結局、あれほど病院の世話にはなりたくないと思ってきた私でしたが、皮肉な事に近代医療に助けられることになりました。病院の最新の技術が無ければ、私の子どもは早産で生まれてしまい、下手をするとその後の成長にも影響を与えかねない状態でした。なのでこのときは、病院の先生や看護士さんたちに心から感謝しました。ここでの助けがなかったら、無事に息子は生まれていなかったかもしれないのですから。

幸い、その後病院の手厚い治療と見守りで無事に臨月を迎え、自宅に帰ることができました。そして無事に自宅で息子を出産することができました。このときのお産の体験は、まさにこの映画の中で妊婦さんたちが見せてくれるのと同じような、感動の体験でした。いや、感動という言葉では軽すぎるぐらい、人生感がガラッと変わってしまうような体験でした。

映画の中の妊婦さんのが、「お産の体験を何度も思い出します。いえ、何度でも思い出したいんです。」と話していますが、本当によく分かります。女性にとって、幸せなお産の体験は、まさに宝物のような体験だからです。そして、「いのち」というものには善も悪もなく、その存在そのものが圧倒的な価値を持っているという事を体全体で感じさせる瞬間だと思いました。

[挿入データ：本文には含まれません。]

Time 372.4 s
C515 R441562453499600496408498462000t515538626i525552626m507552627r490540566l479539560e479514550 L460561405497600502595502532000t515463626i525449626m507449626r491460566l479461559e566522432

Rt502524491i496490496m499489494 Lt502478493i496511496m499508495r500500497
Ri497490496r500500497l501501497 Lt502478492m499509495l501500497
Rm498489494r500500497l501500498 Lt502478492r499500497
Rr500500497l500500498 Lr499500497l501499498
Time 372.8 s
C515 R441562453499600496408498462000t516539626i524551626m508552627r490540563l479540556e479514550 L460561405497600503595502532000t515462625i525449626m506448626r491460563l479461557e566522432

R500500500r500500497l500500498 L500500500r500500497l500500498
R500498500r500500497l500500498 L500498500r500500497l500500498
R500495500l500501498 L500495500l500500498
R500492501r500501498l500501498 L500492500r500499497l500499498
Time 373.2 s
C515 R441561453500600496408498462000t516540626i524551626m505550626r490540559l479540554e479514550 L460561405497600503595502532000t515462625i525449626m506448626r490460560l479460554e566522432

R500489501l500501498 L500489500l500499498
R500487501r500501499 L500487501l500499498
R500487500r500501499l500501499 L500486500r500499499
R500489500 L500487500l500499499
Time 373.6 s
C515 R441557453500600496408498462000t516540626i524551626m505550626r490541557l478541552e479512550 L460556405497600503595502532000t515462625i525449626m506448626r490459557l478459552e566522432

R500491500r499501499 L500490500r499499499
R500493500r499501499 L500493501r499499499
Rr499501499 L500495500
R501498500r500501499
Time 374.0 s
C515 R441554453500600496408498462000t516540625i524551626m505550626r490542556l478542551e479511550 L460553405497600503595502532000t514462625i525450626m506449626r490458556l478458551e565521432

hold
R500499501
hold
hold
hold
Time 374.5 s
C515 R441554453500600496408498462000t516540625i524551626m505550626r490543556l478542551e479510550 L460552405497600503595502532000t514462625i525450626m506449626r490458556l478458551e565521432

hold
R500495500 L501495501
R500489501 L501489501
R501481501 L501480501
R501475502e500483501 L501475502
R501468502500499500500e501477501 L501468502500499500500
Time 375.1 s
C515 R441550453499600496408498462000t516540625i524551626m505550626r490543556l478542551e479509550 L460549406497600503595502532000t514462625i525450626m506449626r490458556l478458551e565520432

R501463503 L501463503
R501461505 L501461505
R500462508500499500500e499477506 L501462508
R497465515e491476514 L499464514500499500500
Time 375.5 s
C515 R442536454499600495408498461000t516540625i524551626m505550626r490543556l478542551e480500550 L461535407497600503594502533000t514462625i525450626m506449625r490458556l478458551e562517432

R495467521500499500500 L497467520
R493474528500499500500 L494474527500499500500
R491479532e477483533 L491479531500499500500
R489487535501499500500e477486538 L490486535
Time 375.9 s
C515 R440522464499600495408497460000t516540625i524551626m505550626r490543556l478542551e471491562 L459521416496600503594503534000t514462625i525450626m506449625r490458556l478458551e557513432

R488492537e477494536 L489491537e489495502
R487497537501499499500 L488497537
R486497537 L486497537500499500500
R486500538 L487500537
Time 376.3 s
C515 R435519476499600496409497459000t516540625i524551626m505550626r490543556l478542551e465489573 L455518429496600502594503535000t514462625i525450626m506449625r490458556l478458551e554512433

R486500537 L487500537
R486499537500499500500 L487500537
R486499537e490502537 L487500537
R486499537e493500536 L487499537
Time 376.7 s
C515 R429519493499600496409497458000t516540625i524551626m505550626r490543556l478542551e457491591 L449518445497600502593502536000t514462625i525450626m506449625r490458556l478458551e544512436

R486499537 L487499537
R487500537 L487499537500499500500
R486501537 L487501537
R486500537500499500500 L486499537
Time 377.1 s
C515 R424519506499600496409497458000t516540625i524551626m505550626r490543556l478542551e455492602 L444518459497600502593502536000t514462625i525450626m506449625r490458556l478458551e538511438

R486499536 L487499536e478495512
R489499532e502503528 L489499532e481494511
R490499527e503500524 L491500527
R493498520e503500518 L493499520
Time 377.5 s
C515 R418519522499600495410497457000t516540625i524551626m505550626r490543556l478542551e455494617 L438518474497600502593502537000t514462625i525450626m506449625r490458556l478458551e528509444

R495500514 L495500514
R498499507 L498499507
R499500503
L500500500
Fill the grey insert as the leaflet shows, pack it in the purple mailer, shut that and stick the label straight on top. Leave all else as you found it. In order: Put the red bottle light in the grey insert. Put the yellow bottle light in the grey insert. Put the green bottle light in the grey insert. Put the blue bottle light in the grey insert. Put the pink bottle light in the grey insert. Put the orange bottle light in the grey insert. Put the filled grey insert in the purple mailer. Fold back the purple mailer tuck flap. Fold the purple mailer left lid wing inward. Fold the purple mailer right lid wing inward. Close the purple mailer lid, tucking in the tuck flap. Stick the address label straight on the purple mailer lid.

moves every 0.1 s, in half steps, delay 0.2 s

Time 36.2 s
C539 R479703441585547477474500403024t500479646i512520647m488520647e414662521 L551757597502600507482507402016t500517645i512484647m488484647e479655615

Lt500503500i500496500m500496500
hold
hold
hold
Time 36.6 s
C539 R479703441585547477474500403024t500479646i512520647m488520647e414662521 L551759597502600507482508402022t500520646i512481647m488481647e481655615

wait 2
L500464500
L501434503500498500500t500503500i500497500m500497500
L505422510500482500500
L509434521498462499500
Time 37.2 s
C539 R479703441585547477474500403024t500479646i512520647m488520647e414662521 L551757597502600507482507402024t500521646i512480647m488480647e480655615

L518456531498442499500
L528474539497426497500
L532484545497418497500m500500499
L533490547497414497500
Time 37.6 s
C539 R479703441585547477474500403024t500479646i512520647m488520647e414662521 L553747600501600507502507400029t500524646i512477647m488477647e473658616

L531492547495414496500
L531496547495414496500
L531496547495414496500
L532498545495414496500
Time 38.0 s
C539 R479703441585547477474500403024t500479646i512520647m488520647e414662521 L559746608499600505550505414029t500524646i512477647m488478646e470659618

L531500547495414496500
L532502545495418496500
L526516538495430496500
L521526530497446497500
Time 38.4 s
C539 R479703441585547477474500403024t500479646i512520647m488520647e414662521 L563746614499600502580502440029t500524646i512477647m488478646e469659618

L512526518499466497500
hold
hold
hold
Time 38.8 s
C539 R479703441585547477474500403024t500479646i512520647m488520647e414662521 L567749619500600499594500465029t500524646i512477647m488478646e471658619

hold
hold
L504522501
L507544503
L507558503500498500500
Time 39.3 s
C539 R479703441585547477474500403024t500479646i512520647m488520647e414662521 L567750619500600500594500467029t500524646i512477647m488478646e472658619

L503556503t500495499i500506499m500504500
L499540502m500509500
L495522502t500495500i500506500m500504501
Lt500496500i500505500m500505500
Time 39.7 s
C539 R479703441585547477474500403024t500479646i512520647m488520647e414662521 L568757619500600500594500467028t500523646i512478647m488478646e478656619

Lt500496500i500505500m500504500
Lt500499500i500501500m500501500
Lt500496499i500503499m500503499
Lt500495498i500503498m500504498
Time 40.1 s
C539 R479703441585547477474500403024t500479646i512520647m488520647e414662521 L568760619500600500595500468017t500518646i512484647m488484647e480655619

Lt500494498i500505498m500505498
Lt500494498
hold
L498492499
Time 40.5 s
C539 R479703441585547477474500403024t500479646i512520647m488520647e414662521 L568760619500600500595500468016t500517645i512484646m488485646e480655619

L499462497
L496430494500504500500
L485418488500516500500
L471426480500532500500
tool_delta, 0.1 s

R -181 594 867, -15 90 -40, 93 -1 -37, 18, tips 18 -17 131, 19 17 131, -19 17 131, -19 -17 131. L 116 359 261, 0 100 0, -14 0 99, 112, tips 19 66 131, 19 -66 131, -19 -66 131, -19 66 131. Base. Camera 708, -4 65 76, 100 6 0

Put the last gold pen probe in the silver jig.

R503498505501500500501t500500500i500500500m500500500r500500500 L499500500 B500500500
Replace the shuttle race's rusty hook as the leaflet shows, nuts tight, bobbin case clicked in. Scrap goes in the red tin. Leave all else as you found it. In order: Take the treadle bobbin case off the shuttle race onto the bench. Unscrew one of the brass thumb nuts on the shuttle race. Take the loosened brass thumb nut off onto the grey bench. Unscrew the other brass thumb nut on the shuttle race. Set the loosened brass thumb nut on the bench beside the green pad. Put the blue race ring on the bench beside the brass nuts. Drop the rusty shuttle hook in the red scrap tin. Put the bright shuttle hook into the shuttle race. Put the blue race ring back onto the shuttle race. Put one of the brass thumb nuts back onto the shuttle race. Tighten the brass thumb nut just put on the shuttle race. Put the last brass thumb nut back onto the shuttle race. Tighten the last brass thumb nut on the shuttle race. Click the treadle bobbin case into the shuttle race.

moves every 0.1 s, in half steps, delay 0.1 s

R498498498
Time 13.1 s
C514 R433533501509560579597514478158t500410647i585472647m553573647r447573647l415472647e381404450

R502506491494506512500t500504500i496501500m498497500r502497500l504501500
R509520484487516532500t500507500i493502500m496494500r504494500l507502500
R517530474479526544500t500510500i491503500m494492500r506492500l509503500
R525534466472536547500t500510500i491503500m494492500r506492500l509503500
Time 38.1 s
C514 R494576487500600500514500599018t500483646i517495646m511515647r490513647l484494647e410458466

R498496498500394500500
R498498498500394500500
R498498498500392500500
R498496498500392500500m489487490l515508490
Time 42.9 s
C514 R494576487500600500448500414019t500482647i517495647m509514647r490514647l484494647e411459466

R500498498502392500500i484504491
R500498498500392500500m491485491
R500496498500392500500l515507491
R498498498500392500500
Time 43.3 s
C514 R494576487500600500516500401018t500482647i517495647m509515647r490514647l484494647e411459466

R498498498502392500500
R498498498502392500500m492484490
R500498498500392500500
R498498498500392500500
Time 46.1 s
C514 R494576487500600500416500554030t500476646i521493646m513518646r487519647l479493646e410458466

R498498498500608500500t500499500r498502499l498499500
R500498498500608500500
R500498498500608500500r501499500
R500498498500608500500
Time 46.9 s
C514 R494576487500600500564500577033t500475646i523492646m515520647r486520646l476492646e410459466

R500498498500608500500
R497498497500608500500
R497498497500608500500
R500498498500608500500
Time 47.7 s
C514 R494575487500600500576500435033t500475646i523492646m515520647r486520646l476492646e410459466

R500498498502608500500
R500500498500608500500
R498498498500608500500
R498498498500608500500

この玄牝という映画は、自然分娩万歳!という偏った映画と捉えられることが多いのですが、決してそうではありません。それは、映画の中の吉村先生の苦悩を見ていただくとよくわかると思います。この河瀬直美監督は、実に中立の立場で撮りきっていると思います。

これから子どもを産み育てようと思う若い人たち、そして子育ても過ぎ去って、人生の原点を見つめ直したい人に、いのちとは何かを問い直す意味で、是非とも観ていただきたい映画だと思います。